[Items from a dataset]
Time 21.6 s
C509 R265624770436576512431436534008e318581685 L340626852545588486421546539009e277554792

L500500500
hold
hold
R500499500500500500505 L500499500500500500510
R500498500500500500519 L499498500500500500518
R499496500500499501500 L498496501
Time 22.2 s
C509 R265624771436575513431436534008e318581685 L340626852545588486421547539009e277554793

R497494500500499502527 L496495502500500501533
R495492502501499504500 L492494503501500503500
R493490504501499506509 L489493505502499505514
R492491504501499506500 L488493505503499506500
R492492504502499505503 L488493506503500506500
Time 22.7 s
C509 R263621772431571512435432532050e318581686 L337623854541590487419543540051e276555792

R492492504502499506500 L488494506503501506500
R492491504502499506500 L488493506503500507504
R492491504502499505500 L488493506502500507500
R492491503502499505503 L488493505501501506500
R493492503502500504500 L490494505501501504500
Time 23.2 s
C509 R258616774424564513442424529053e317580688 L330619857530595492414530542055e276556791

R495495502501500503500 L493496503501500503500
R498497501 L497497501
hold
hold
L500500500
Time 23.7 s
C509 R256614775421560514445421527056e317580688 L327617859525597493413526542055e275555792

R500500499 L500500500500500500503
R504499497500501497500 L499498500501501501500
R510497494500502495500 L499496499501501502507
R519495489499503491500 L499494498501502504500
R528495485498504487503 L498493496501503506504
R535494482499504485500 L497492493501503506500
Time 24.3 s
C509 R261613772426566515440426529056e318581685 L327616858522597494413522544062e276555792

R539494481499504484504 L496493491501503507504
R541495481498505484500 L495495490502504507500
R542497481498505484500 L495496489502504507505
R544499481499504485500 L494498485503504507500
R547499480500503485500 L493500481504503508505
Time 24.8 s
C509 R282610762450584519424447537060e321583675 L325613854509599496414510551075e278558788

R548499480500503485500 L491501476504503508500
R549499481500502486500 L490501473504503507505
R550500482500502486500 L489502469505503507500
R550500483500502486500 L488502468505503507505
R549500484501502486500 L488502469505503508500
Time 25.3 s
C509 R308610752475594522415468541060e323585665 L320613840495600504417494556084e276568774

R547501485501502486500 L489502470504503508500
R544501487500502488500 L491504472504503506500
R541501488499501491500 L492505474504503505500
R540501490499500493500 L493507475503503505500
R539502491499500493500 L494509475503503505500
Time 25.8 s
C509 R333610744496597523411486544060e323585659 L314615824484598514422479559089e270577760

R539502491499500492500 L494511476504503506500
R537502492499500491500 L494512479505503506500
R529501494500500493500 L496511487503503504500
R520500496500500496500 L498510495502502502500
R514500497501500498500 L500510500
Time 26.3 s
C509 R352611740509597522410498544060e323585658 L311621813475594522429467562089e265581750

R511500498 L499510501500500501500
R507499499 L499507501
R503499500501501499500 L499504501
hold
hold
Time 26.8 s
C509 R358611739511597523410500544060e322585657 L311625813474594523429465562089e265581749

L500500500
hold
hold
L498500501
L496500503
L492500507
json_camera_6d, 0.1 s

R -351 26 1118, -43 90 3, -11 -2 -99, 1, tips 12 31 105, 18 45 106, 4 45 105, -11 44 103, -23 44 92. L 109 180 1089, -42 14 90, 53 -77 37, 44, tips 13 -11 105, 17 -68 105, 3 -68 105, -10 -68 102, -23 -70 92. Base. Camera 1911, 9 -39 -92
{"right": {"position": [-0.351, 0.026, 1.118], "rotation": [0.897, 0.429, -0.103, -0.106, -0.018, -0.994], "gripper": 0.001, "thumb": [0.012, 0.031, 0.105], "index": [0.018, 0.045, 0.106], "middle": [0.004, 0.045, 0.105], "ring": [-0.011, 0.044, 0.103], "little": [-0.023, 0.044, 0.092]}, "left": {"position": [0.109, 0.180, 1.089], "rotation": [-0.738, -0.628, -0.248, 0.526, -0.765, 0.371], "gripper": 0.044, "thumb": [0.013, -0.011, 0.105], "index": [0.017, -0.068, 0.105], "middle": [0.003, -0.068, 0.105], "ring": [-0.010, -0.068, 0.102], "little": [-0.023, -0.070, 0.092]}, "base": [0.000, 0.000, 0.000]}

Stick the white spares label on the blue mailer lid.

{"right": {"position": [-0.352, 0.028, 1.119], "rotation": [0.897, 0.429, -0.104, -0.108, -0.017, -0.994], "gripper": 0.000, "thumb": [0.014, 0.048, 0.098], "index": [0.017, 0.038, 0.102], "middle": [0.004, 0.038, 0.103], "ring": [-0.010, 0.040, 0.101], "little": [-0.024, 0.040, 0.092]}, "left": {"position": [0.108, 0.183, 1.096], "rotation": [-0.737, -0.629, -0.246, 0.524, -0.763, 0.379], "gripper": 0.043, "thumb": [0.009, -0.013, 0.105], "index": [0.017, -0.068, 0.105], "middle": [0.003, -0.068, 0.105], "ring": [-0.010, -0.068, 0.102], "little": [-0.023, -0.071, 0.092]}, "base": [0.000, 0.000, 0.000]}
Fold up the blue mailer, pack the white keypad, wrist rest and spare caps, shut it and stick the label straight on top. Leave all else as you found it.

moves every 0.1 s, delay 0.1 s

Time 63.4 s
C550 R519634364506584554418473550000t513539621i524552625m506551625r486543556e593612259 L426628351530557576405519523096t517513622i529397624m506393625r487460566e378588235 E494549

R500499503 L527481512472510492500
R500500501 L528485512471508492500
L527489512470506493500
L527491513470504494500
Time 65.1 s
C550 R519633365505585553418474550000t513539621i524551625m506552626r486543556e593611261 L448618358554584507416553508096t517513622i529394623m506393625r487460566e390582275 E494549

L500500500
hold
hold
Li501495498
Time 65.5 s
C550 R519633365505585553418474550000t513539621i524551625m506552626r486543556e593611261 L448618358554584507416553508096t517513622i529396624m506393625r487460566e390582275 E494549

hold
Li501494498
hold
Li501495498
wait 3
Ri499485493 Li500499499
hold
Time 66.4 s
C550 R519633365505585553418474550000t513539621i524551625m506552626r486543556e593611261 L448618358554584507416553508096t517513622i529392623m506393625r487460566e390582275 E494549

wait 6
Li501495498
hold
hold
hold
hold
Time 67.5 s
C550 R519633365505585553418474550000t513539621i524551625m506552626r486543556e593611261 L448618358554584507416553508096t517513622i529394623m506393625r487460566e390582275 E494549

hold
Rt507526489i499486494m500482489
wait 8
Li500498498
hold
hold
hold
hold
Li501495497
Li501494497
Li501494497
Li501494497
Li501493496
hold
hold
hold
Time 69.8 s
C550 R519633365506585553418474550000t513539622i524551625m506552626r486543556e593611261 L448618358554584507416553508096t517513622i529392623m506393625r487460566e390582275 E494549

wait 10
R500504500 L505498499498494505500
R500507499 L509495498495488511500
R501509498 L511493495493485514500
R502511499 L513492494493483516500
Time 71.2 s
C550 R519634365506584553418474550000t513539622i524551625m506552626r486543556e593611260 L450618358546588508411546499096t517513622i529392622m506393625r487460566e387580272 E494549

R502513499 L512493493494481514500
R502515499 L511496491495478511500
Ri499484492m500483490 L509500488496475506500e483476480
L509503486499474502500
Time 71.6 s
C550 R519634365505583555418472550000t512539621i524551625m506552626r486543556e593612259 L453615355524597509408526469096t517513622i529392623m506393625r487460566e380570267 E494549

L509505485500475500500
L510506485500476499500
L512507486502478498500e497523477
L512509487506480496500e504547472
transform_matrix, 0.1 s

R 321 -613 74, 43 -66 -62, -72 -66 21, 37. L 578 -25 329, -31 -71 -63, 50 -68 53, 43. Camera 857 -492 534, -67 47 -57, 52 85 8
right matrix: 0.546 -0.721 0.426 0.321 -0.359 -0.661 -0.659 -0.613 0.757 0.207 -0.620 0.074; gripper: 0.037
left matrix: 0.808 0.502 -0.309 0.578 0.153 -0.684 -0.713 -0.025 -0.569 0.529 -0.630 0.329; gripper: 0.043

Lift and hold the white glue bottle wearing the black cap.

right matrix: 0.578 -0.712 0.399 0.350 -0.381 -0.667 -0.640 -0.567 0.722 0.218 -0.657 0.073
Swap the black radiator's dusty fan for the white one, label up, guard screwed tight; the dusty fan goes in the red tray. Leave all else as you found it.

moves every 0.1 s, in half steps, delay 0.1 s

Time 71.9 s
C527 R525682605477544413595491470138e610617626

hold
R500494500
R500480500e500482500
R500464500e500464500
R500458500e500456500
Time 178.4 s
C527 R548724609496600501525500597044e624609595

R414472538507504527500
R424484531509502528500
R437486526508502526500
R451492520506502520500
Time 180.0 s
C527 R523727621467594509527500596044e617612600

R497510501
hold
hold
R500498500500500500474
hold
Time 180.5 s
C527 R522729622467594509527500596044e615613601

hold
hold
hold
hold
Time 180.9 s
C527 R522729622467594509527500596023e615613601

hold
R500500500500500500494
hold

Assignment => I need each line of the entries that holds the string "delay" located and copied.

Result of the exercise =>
moves every 0.1 s, delay 0.1 s
moves every 0.1 s, in half steps, delay 0.1 s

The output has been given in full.